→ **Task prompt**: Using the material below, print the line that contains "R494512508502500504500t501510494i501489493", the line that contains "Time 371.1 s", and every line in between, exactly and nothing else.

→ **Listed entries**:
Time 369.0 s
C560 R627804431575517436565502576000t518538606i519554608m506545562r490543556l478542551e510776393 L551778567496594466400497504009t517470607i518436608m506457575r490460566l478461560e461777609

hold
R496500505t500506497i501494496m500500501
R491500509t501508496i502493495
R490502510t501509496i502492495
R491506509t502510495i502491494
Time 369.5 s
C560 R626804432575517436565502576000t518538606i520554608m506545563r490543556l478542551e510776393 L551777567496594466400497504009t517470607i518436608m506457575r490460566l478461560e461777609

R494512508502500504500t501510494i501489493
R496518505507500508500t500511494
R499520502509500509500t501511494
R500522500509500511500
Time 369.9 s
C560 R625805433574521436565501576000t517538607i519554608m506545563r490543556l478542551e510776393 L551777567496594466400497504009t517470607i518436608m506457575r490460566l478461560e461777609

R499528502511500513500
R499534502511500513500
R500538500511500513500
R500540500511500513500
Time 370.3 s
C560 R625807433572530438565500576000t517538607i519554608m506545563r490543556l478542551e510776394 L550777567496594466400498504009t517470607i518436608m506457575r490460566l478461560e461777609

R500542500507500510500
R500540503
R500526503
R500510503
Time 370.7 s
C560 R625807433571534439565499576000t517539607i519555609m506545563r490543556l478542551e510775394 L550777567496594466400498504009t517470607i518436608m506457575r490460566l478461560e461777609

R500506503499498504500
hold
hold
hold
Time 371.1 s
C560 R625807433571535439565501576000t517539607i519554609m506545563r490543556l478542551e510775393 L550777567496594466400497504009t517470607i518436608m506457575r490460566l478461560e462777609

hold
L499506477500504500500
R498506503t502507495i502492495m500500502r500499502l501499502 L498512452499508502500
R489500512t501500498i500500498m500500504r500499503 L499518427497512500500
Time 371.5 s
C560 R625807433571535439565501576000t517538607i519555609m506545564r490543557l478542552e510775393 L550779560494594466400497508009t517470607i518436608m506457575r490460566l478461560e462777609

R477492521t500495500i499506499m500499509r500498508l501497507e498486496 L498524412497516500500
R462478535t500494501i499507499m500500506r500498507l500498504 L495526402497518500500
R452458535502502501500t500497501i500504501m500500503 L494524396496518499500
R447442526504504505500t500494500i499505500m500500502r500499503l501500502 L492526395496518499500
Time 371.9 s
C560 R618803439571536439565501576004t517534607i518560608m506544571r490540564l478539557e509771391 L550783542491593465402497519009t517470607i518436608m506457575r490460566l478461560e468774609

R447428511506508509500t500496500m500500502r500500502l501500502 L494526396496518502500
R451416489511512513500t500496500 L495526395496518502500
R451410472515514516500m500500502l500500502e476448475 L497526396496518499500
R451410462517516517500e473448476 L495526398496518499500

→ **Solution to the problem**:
R494512508502500504500t501510494i501489493
R496518505507500508500t500511494
R499520502509500509500t501511494
R500522500509500511500
Time 369.9 s
C560 R625805433574521436565501576000t517538607i519554608m506545563r490543556l478542551e510776393 L551777567496594466400497504009t517470607i518436608m506457575r490460566l478461560e461777609

R499528502511500513500
R499534502511500513500
R500538500511500513500
R500540500511500513500
Time 370.3 s
C560 R625807433572530438565500576000t517538607i519554608m506545563r490543556l478542551e510776394 L550777567496594466400498504009t517470607i518436608m506457575r490460566l478461560e461777609

R500542500507500510500
R500540503
R500526503
R500510503
Time 370.7 s
C560 R625807433571534439565499576000t517539607i519555609m506545563r490543556l478542551e510775394 L550777567496594466400498504009t517470607i518436608m506457575r490460566l478461560e461777609

R500506503499498504500
hold
hold
hold
Time 371.1 s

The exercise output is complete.